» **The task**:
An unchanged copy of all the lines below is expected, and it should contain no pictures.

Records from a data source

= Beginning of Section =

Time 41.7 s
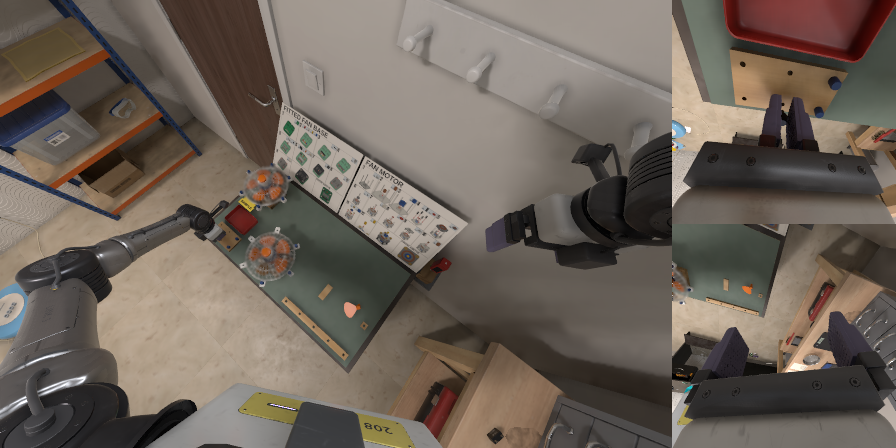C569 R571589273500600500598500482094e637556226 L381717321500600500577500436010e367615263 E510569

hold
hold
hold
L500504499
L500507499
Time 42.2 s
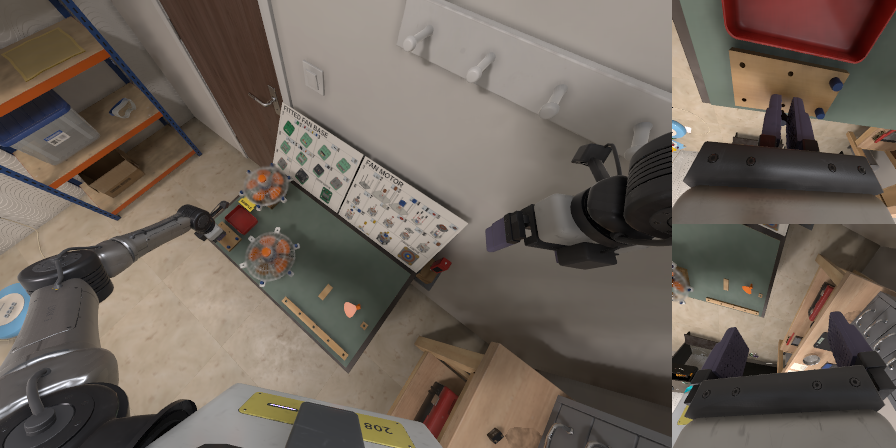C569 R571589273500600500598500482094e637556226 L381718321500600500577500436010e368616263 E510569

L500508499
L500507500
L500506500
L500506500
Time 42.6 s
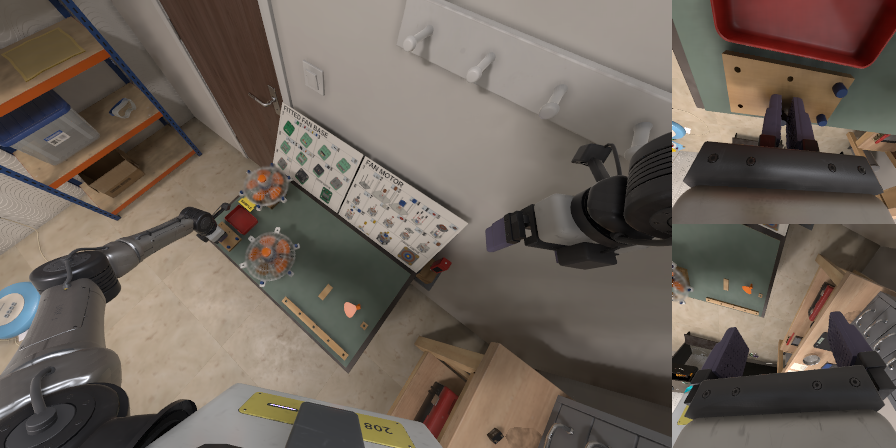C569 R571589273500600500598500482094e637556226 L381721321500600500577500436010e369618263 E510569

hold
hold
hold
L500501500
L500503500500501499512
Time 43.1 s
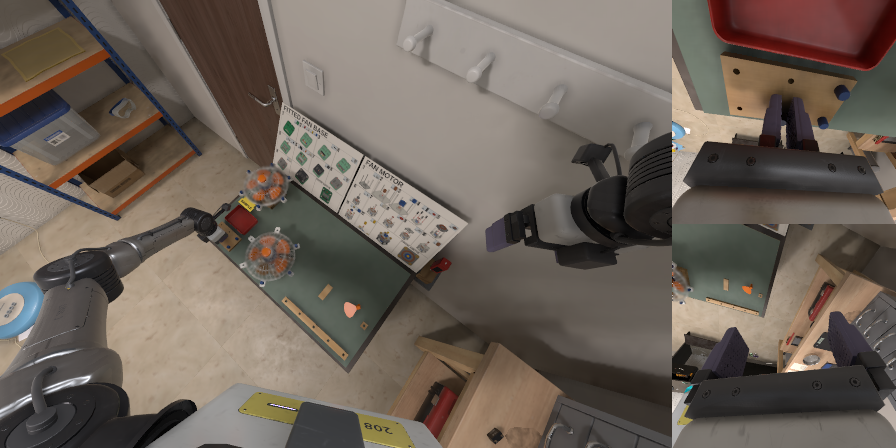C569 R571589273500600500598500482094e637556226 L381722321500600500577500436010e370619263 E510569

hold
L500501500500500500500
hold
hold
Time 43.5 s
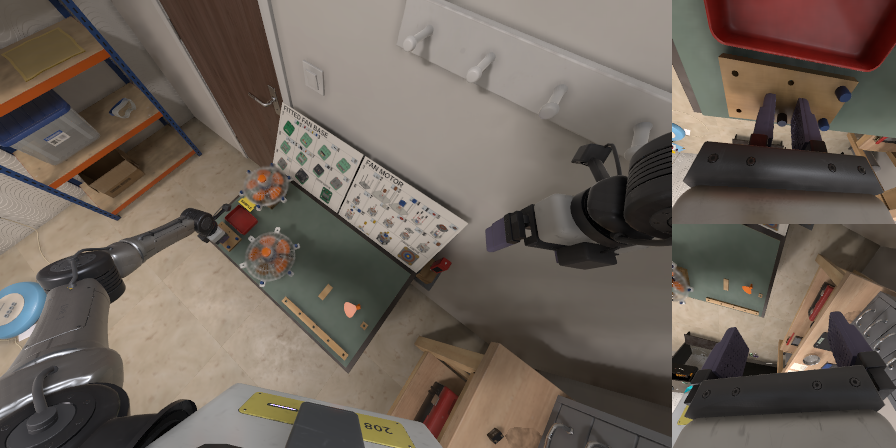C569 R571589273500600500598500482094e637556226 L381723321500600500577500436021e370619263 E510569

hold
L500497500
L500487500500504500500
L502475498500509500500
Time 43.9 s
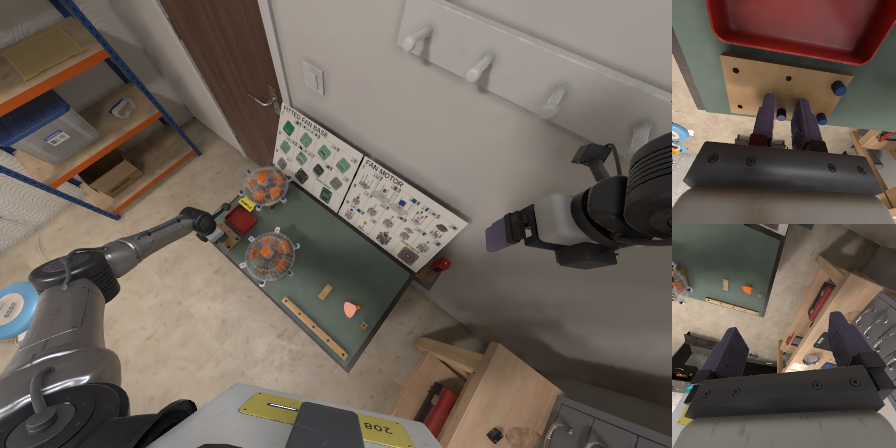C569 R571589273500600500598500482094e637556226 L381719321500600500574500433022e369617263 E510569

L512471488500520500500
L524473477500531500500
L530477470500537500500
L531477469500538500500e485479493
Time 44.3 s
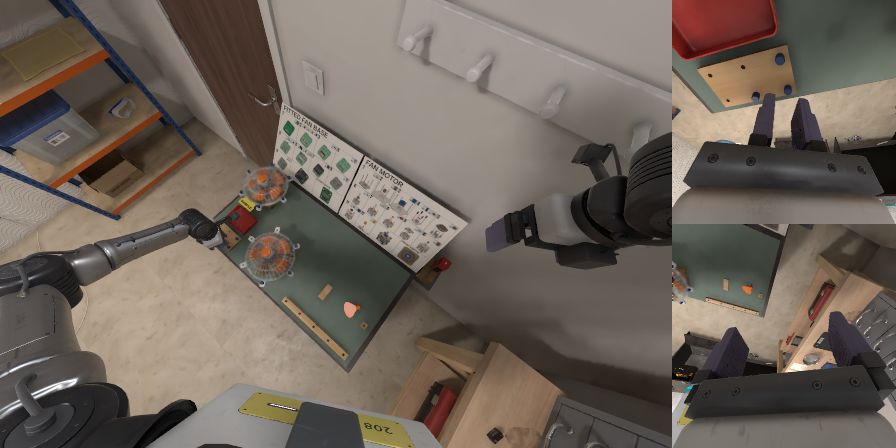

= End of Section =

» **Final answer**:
Time 41.7 s
C569 R571589273500600500598500482094e637556226 L381717321500600500577500436010e367615263 E510569

hold
hold
hold
L500504499
L500507499
Time 42.2 s
C569 R571589273500600500598500482094e637556226 L381718321500600500577500436010e368616263 E510569

L500508499
L500507500
L500506500
L500506500
Time 42.6 s
C569 R571589273500600500598500482094e637556226 L381721321500600500577500436010e369618263 E510569

hold
hold
hold
L500501500
L500503500500501499512
Time 43.1 s
C569 R571589273500600500598500482094e637556226 L381722321500600500577500436010e370619263 E510569

hold
L500501500500500500500
hold
hold
Time 43.5 s
C569 R571589273500600500598500482094e637556226 L381723321500600500577500436021e370619263 E510569

hold
L500497500
L500487500500504500500
L502475498500509500500
Time 43.9 s
C569 R571589273500600500598500482094e637556226 L381719321500600500574500433022e369617263 E510569

L512471488500520500500
L524473477500531500500
L530477470500537500500
L531477469500538500500e485479493
Time 44.3 s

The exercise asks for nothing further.